Putting some butter on a potato can be good, but absolutely soaking/drowning it in butter, and and sour cream, and cheese, and bacon might not be the best idea, especially for someone who has a weight loss or leaning out goal.
So what’s the line between too much fat/animal products and just enough? Also confused
My statement was more about eating too many calories and over-palatable foods for weight loss. Adding tons butter, sour cream, bacon, etc to a potato makes it a lot more palatable, and adds a lot of calories too. It really depends on your goals and who you are. Are you trying to lose weight, maintain, or gain weight? Are you working out a lot and active, or are you someone who is mostly sedentary? I just meant be reasonable about it is all.

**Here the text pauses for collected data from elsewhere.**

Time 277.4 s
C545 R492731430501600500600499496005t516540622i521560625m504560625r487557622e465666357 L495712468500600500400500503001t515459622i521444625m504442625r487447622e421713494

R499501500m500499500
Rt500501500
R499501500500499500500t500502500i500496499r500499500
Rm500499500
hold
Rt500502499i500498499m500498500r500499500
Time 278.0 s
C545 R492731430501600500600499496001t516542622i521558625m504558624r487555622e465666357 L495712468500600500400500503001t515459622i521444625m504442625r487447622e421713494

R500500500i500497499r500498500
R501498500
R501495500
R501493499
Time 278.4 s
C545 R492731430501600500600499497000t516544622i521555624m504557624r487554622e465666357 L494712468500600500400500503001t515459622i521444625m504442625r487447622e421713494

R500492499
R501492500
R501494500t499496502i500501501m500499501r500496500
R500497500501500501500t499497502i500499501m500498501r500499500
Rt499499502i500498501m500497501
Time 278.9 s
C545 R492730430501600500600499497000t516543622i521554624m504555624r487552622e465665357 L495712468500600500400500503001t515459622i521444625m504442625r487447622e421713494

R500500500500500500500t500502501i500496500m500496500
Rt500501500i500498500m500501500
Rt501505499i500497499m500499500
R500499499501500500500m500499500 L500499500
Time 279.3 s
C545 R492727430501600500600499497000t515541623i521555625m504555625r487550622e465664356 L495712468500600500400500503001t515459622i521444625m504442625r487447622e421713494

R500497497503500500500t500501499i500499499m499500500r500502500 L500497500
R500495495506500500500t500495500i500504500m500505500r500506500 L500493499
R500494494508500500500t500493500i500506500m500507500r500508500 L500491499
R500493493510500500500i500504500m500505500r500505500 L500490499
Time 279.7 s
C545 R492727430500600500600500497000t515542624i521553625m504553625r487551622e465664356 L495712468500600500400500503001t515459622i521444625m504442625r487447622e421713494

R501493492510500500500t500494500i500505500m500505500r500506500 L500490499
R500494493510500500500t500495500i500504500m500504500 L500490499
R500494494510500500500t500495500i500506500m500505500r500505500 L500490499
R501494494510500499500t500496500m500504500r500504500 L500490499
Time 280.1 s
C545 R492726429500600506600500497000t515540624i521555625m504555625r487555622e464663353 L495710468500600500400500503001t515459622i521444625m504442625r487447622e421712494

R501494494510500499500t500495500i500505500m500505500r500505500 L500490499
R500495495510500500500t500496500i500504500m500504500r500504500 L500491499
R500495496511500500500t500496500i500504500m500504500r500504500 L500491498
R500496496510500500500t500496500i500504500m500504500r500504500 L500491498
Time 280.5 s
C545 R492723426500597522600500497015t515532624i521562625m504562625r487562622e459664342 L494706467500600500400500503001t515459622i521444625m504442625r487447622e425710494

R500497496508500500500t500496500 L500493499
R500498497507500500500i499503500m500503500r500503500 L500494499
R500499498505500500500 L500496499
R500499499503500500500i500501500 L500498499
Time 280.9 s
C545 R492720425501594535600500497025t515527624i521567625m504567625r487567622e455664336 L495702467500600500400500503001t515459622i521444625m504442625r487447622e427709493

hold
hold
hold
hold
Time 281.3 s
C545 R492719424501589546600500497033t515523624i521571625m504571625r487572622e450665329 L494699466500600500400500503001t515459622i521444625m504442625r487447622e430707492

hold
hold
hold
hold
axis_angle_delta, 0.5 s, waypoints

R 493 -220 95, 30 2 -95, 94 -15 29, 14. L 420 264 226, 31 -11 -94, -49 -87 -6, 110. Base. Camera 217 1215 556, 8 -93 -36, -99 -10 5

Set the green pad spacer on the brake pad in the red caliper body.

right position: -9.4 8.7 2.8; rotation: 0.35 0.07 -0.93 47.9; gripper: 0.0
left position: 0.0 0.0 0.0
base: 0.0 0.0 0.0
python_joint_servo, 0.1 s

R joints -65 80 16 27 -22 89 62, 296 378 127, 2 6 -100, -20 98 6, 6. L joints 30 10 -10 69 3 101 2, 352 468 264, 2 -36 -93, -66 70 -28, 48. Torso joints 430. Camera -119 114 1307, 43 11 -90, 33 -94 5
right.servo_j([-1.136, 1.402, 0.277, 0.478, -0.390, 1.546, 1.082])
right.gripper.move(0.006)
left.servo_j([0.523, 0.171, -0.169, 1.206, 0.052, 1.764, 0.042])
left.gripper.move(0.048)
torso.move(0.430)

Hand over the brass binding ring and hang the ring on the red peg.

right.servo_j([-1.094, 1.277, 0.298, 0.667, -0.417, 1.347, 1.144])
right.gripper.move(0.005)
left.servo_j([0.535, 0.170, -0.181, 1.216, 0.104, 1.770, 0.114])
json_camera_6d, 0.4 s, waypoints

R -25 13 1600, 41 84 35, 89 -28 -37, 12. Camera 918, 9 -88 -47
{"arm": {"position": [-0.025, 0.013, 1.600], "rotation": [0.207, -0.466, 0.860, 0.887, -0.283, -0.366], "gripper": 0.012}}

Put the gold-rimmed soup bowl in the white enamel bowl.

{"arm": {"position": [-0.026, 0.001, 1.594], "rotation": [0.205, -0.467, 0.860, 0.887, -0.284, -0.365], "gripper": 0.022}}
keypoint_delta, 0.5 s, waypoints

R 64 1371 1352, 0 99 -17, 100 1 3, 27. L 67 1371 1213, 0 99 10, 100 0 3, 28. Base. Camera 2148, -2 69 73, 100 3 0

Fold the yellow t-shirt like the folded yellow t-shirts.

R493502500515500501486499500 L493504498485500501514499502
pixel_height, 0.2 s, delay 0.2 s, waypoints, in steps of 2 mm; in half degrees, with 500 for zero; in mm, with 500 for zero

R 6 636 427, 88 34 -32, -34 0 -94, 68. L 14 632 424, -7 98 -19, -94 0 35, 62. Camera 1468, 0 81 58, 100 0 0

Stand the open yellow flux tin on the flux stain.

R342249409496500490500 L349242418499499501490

William L. Wilson, M.D. says
As they say, “This spuds for you.”
All depends on your macros, I do a Keto/Paleo version, so I load up the occasional Spud. And I can still keep my net carb macro under 50g easily.
So all depends on your goals, and I am averaging a fat loss of 2lbs or so a week and leaning out quite nicely, I will go back to low carb Paleo once done, but still only around 100g net carbs.
And for those wondering, a bit of loss on PR’s and metcon times, but most of it came back by week 4 on Keto version.